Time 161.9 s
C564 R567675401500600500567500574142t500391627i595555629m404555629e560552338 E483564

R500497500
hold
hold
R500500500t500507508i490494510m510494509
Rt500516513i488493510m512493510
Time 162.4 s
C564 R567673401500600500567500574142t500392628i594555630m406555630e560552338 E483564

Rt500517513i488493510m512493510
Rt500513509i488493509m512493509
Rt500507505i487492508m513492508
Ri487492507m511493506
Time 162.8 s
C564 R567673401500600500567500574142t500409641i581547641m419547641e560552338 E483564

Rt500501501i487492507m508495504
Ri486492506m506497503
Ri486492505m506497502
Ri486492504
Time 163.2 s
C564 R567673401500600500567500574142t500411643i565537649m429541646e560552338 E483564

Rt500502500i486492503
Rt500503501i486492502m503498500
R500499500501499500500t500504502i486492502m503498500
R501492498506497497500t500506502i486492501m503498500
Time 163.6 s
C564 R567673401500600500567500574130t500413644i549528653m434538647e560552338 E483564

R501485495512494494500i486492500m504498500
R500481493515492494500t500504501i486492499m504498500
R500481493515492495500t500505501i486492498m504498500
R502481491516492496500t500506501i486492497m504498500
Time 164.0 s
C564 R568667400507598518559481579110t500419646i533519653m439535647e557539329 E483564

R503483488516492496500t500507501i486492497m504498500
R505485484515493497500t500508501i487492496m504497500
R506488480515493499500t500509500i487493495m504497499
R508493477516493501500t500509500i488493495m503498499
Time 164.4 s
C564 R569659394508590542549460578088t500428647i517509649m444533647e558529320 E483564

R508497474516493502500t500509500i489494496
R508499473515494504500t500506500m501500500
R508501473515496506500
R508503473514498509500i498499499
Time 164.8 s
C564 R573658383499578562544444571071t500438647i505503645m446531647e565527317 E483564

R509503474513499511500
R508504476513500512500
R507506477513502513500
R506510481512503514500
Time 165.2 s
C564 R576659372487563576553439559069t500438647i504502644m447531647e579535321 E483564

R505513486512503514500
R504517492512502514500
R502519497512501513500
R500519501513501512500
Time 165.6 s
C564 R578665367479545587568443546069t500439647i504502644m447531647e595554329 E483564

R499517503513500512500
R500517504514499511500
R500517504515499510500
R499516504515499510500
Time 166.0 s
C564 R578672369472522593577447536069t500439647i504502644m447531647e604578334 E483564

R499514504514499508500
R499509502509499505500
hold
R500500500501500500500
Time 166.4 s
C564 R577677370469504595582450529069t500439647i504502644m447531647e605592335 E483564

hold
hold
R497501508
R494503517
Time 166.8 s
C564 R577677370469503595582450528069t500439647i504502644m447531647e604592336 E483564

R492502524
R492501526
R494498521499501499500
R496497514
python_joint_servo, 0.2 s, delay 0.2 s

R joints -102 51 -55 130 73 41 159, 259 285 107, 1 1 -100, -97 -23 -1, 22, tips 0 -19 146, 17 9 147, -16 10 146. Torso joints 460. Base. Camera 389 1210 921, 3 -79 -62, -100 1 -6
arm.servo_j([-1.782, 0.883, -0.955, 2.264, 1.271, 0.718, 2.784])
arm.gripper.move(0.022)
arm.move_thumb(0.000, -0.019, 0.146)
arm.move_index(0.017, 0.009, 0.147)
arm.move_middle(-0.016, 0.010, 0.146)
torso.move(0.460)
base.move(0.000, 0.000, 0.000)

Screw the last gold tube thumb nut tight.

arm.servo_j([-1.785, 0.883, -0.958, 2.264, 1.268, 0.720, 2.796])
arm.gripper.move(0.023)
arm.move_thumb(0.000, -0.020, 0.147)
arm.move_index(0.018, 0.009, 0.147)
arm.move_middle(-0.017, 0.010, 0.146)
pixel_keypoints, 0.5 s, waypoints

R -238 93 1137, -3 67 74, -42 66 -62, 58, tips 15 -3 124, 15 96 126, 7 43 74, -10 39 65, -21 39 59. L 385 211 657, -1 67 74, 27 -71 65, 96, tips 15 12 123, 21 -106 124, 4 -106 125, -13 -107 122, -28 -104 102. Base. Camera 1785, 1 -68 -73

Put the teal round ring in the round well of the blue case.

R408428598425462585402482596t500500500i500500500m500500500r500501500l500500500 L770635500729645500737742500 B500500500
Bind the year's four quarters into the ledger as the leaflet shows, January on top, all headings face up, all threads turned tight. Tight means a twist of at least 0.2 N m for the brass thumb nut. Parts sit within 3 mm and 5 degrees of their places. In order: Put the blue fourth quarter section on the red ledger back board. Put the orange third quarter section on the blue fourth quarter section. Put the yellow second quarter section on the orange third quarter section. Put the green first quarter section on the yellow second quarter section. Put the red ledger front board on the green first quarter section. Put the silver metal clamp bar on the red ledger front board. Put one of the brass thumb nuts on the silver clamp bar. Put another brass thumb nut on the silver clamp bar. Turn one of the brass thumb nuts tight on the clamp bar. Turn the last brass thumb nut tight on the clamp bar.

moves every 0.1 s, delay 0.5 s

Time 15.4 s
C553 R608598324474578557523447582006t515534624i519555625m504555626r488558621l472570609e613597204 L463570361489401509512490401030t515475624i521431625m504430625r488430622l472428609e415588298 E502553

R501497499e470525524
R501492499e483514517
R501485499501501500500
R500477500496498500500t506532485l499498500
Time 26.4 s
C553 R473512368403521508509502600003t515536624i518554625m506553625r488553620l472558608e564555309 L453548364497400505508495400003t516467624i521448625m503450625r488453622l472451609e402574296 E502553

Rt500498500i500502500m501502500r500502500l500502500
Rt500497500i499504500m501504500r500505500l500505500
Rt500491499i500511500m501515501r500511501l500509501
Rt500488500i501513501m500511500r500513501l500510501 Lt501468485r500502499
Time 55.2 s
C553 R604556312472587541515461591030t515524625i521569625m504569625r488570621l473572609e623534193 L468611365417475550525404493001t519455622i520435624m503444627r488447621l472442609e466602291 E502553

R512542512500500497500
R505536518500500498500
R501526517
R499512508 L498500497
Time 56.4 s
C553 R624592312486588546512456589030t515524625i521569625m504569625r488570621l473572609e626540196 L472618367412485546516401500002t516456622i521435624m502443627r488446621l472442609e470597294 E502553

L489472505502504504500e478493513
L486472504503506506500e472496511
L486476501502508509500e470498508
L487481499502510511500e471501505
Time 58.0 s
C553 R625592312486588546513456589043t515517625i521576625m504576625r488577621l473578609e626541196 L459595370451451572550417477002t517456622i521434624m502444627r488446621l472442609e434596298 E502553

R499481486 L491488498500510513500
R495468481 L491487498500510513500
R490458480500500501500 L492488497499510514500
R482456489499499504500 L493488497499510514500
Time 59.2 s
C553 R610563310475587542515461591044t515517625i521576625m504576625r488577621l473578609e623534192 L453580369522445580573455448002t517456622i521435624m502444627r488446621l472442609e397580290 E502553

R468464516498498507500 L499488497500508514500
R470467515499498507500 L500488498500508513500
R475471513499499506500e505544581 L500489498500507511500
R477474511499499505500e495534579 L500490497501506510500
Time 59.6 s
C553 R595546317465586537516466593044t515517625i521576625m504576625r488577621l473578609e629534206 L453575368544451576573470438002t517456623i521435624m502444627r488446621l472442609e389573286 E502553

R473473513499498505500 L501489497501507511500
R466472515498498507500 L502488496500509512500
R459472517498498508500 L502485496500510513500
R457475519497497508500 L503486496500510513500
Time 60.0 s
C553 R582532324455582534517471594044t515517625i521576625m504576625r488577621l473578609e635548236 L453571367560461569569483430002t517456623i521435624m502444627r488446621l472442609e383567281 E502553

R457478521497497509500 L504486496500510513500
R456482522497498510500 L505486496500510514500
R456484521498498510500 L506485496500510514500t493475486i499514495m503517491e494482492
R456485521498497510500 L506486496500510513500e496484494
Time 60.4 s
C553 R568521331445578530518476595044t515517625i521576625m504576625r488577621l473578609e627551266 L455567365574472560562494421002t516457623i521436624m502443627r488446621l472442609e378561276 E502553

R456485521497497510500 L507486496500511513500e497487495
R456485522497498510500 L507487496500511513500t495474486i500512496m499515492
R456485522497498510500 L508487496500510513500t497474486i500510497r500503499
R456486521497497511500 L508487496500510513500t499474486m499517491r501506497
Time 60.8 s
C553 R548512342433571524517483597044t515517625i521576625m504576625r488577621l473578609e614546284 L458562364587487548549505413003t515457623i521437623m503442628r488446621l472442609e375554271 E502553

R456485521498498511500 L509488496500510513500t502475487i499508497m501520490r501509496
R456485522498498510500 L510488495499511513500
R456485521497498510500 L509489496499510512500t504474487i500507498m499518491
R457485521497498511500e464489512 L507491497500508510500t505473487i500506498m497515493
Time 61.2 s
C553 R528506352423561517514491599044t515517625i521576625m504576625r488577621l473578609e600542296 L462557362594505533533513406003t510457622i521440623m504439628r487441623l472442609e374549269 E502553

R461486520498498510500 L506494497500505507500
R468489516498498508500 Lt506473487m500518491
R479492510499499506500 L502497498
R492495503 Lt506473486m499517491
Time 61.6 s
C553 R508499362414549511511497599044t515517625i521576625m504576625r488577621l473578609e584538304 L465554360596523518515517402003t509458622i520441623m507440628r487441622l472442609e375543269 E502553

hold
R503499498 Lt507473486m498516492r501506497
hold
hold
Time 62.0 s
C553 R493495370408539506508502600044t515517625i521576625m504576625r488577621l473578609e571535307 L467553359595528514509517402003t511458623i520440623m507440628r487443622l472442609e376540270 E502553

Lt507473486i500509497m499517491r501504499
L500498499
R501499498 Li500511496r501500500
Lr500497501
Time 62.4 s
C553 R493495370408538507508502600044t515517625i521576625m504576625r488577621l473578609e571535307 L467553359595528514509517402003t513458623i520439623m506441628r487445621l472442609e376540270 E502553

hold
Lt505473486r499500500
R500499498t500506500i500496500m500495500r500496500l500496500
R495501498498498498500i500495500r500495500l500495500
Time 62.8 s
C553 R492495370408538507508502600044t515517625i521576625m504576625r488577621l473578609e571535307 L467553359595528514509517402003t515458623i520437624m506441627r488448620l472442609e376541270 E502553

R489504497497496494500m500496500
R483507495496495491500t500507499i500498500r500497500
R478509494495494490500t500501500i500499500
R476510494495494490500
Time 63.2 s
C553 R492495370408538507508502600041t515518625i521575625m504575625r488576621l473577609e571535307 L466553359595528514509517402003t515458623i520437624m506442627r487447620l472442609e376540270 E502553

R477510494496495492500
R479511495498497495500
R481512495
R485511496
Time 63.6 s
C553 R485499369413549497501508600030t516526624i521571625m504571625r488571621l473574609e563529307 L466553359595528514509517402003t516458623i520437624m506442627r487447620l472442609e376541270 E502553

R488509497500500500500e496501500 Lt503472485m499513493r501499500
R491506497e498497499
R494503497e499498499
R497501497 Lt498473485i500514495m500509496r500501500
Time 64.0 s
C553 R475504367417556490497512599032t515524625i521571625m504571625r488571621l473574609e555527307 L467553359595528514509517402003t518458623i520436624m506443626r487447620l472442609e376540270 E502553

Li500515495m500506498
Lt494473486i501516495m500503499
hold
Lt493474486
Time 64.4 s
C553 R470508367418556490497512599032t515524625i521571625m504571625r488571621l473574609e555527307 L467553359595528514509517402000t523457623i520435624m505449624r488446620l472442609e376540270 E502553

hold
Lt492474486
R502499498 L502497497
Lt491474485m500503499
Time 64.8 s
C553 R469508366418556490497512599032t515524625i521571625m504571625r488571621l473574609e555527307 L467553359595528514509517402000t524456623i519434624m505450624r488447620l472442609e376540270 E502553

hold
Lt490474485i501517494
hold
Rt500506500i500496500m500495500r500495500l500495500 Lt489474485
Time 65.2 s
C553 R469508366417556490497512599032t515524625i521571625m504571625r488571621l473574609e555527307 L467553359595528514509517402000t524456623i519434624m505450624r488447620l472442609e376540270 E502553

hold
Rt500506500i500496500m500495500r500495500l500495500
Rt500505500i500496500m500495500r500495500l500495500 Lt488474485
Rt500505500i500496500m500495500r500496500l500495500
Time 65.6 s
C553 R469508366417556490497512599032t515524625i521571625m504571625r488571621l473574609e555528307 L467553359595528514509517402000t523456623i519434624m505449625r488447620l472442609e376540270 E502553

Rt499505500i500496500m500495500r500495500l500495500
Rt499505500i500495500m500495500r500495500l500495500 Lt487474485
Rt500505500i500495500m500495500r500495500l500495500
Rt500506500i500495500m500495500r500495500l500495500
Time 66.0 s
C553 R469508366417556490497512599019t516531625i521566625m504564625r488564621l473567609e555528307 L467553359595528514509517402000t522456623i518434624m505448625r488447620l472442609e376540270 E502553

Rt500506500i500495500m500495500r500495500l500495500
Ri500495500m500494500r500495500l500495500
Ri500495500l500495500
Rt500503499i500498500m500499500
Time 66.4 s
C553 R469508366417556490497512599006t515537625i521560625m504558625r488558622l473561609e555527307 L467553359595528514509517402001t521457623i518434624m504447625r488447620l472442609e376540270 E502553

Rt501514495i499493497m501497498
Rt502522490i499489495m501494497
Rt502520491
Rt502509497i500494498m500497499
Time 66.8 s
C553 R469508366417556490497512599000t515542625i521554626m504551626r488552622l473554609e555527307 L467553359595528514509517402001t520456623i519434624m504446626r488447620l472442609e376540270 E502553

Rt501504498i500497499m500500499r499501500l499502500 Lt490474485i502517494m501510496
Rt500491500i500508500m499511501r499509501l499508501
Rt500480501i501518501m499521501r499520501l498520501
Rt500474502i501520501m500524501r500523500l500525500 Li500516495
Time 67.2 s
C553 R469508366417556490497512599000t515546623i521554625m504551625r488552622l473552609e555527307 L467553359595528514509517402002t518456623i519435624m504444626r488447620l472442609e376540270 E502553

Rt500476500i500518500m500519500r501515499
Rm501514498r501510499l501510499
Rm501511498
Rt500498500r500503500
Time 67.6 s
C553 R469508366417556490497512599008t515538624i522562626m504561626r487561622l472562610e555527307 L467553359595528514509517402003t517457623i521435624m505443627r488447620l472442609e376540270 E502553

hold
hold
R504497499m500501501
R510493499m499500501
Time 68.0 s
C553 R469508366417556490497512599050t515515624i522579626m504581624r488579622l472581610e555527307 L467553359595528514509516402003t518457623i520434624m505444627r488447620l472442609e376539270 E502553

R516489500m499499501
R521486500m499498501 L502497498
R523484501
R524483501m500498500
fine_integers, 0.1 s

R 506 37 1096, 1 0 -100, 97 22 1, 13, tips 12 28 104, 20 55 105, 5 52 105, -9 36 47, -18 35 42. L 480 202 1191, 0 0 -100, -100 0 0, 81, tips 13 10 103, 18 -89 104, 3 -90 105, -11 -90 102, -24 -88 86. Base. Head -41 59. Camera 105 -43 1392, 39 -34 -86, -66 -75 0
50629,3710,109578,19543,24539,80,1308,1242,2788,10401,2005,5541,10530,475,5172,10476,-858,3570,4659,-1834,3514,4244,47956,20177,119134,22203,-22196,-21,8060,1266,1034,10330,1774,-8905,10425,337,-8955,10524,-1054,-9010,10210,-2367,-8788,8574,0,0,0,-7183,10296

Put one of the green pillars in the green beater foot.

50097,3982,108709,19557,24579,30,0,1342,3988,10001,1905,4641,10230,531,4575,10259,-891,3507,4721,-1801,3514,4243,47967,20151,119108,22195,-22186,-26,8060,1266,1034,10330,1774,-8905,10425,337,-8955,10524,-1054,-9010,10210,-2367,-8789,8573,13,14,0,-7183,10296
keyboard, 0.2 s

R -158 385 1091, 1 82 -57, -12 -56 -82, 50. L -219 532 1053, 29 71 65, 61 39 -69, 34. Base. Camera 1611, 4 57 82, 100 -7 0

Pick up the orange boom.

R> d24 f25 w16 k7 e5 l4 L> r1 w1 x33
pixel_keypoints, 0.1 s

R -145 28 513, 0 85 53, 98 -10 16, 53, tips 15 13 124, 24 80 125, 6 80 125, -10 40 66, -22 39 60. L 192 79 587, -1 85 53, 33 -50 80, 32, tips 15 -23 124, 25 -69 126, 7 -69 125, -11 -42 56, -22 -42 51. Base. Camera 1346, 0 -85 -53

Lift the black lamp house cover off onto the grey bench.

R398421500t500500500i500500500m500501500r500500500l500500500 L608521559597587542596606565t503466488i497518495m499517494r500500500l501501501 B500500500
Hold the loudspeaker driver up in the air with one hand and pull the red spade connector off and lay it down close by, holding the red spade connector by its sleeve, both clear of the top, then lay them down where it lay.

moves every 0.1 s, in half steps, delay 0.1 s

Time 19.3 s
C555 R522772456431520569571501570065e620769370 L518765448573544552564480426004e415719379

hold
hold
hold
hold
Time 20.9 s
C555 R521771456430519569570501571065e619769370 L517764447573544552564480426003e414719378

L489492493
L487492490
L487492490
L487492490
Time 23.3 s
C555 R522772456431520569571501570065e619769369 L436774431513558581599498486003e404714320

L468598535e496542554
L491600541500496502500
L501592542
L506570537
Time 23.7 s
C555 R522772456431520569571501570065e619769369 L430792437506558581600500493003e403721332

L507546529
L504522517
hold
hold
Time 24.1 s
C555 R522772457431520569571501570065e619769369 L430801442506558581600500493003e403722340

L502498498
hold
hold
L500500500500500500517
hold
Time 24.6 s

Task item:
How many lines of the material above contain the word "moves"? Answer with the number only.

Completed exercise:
2